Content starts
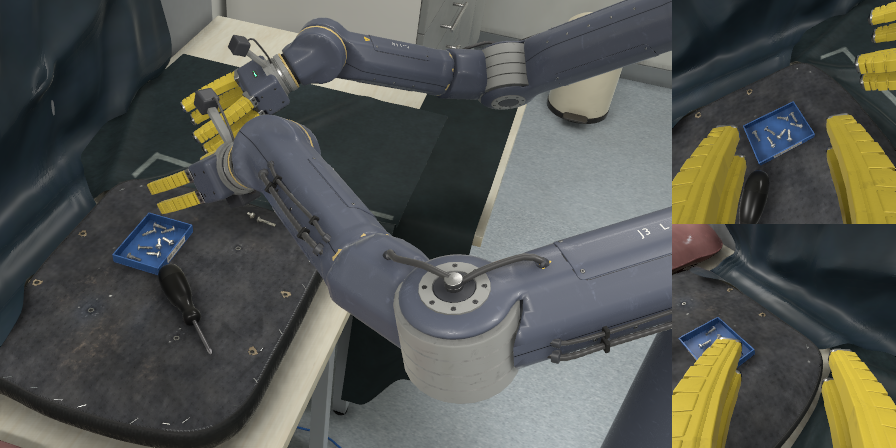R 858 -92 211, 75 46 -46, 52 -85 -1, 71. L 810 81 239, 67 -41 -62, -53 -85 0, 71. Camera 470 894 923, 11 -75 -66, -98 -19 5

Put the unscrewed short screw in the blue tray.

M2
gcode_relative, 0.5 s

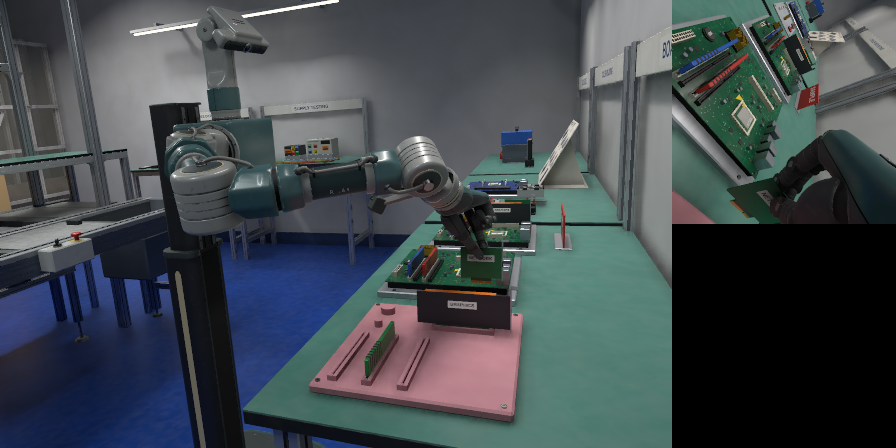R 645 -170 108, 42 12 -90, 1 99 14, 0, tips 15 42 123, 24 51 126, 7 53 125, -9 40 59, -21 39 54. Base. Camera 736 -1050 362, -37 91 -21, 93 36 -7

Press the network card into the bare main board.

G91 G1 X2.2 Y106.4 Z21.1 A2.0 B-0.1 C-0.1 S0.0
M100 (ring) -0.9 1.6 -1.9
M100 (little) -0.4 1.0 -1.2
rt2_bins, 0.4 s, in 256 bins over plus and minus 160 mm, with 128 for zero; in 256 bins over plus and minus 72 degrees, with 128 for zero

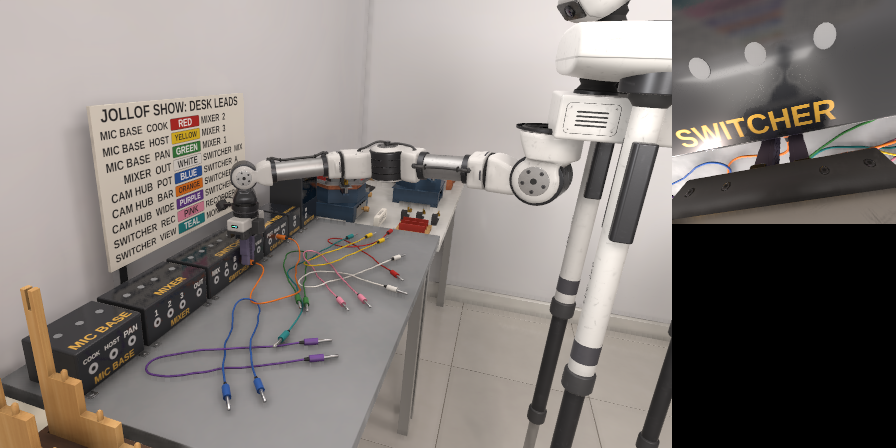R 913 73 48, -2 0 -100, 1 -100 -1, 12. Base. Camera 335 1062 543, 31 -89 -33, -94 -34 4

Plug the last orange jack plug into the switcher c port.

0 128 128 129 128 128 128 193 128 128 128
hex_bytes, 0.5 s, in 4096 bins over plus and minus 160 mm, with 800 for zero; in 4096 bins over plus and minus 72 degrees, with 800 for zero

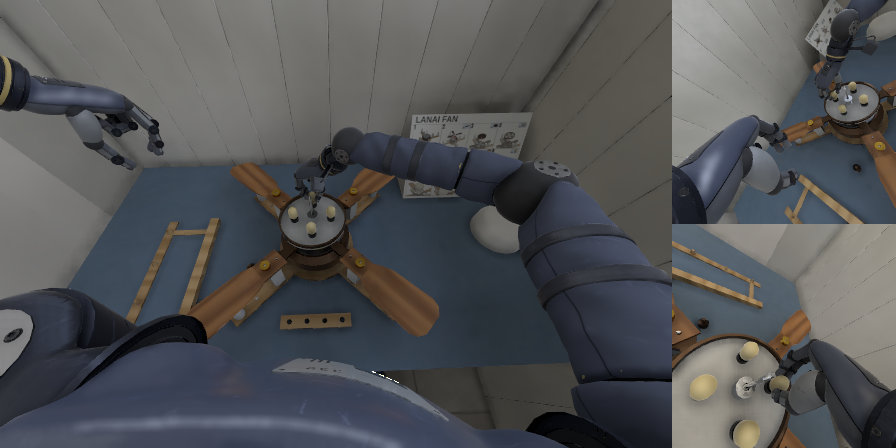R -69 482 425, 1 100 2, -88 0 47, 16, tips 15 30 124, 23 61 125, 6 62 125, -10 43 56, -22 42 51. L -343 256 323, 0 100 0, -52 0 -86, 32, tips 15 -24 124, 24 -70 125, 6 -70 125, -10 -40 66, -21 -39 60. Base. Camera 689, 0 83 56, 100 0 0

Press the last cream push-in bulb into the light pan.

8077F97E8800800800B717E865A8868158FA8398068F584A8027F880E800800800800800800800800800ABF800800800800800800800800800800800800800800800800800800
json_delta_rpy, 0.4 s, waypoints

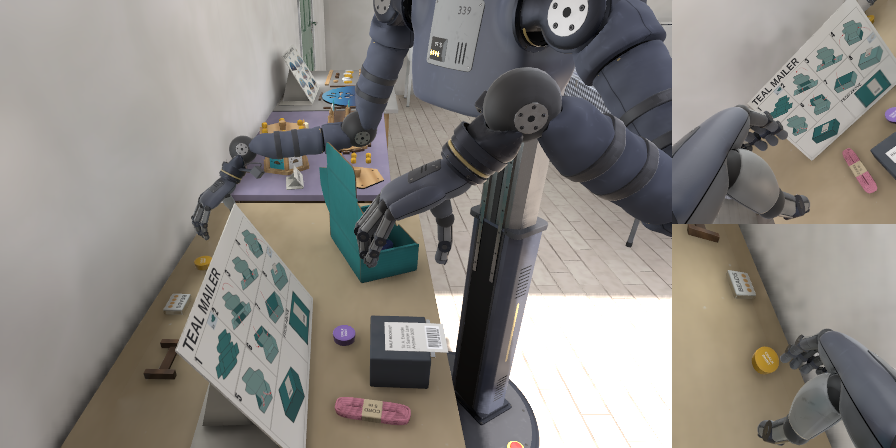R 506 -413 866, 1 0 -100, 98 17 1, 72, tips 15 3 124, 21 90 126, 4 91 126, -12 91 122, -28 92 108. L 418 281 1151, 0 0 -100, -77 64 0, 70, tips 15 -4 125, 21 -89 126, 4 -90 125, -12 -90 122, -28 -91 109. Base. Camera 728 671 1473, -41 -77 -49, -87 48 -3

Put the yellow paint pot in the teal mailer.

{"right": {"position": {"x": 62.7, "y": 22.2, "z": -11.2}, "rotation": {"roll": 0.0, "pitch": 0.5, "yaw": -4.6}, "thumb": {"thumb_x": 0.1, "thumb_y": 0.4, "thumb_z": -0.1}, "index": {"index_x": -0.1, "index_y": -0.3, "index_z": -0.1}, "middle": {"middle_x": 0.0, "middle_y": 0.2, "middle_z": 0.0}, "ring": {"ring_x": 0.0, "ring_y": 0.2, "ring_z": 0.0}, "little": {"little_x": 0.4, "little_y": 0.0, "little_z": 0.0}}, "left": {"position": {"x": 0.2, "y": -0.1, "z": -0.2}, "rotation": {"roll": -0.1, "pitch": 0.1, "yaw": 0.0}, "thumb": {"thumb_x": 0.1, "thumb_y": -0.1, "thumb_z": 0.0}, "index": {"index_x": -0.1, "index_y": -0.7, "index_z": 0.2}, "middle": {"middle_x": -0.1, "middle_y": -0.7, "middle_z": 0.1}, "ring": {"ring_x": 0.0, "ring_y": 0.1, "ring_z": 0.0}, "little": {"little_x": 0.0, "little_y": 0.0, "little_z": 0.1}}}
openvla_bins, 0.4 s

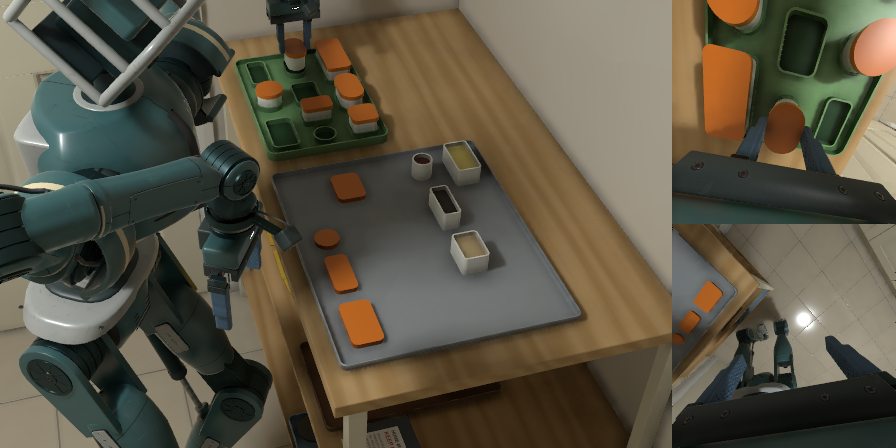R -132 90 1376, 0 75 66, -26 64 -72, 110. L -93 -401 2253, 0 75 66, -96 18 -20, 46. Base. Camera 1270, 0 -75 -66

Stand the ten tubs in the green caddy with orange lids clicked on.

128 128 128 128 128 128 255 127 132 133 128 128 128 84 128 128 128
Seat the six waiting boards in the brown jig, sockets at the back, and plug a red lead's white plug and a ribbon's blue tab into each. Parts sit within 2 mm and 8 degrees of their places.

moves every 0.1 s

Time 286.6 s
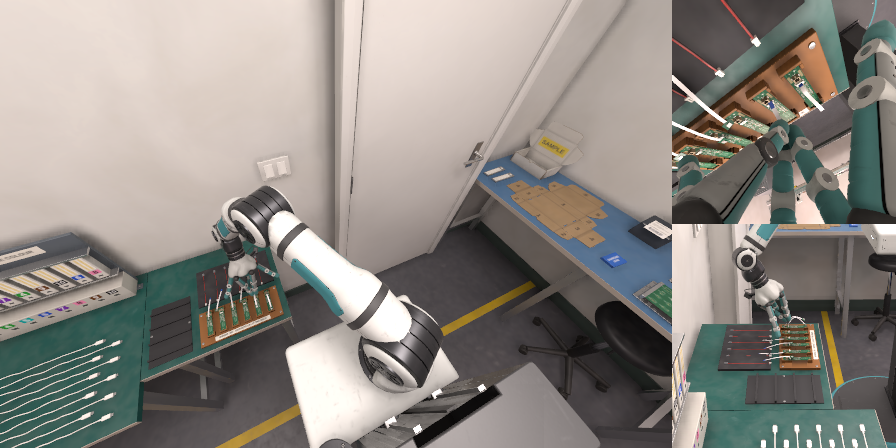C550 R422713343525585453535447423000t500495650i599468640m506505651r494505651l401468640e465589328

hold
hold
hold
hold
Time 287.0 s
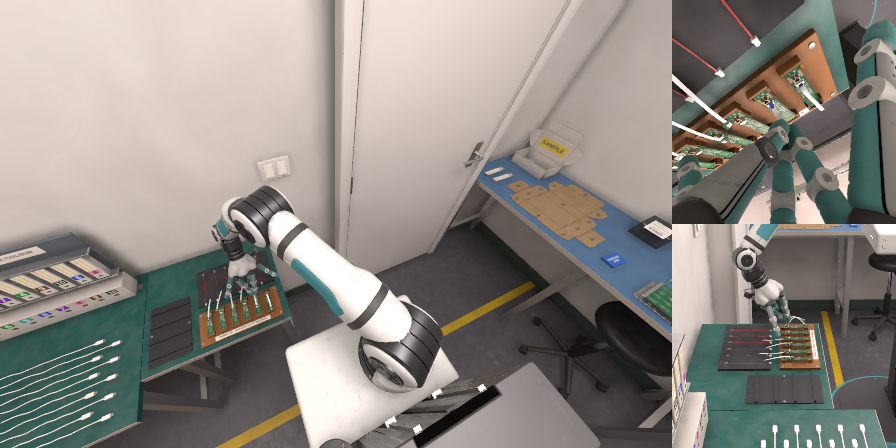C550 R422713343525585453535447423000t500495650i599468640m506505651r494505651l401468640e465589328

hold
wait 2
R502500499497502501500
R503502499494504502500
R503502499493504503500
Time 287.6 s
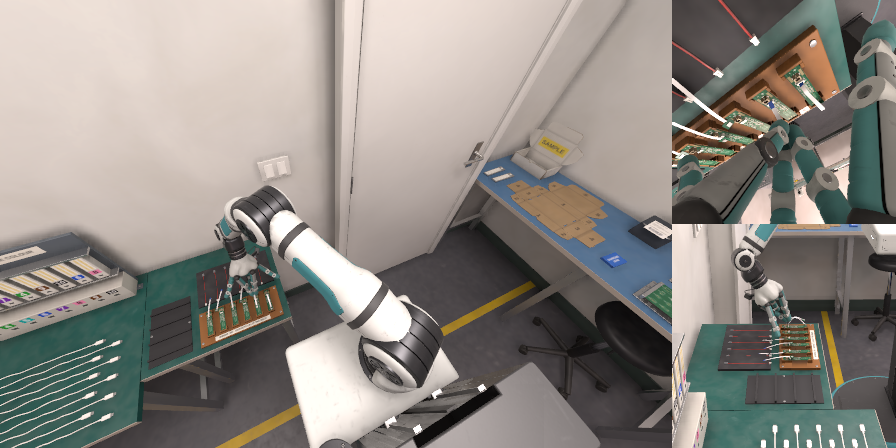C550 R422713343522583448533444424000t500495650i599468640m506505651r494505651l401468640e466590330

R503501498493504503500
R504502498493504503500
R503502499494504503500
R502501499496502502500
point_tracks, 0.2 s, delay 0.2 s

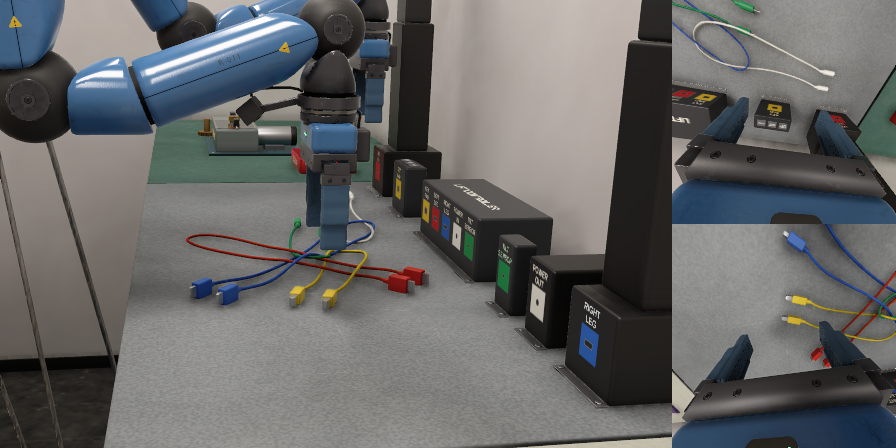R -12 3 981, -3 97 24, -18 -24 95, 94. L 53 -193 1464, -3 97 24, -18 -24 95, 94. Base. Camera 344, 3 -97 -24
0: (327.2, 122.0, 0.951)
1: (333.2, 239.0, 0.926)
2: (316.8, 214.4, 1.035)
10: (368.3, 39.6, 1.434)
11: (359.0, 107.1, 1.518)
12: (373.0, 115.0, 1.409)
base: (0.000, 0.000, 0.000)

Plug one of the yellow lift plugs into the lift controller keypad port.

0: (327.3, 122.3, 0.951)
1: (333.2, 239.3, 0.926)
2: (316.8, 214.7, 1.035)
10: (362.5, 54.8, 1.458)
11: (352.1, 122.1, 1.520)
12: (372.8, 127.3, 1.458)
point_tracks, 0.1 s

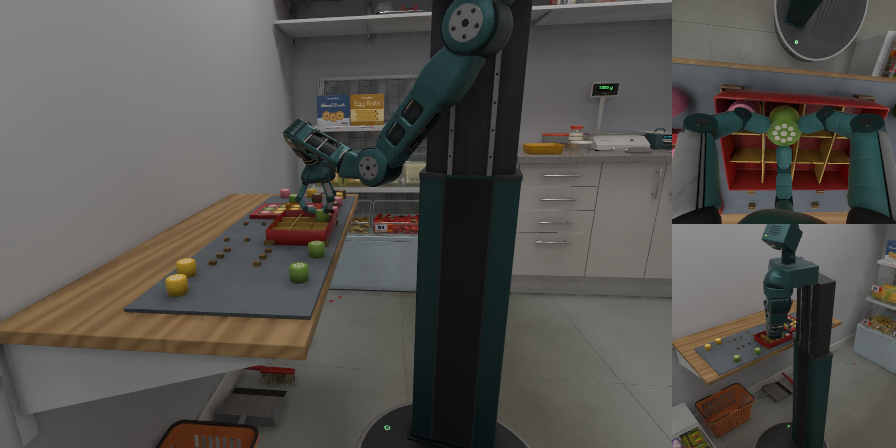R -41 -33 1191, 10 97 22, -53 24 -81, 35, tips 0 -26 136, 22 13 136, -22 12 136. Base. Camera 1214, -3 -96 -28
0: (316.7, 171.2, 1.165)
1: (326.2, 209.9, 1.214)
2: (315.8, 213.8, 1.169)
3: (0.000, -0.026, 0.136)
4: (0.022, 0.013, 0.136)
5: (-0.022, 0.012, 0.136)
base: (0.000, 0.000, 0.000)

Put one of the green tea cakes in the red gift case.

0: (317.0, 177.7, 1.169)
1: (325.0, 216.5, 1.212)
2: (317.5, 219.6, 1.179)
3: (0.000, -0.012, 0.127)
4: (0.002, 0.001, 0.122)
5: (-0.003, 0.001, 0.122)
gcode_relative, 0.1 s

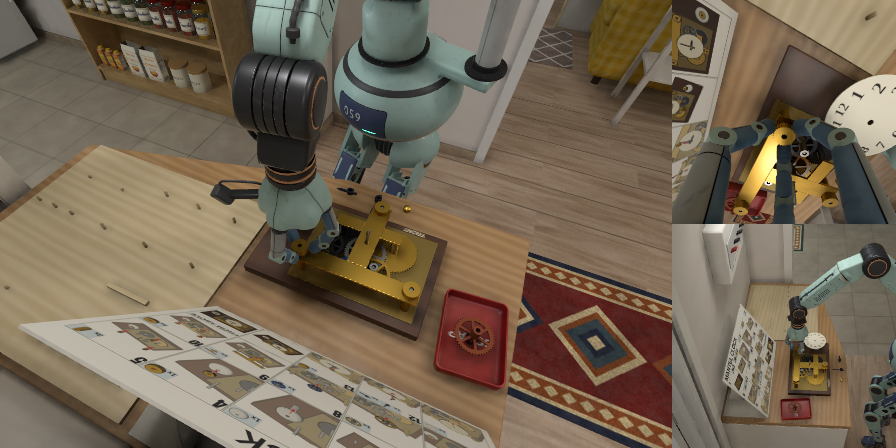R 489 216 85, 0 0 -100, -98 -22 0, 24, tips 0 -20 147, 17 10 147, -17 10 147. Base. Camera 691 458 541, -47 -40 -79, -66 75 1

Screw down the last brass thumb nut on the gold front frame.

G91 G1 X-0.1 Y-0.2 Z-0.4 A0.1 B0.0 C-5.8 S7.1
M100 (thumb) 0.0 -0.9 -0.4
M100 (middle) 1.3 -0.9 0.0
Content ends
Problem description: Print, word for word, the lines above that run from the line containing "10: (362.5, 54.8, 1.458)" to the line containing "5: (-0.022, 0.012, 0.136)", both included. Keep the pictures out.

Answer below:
10: (362.5, 54.8, 1.458)
11: (352.1, 122.1, 1.520)
12: (372.8, 127.3, 1.458)
point_tracks, 0.1 s

R -41 -33 1191, 10 97 22, -53 24 -81, 35, tips 0 -26 136, 22 13 136, -22 12 136. Base. Camera 1214, -3 -96 -28
0: (316.7, 171.2, 1.165)
1: (326.2, 209.9, 1.214)
2: (315.8, 213.8, 1.169)
3: (0.000, -0.026, 0.136)
4: (0.022, 0.013, 0.136)
5: (-0.022, 0.012, 0.136)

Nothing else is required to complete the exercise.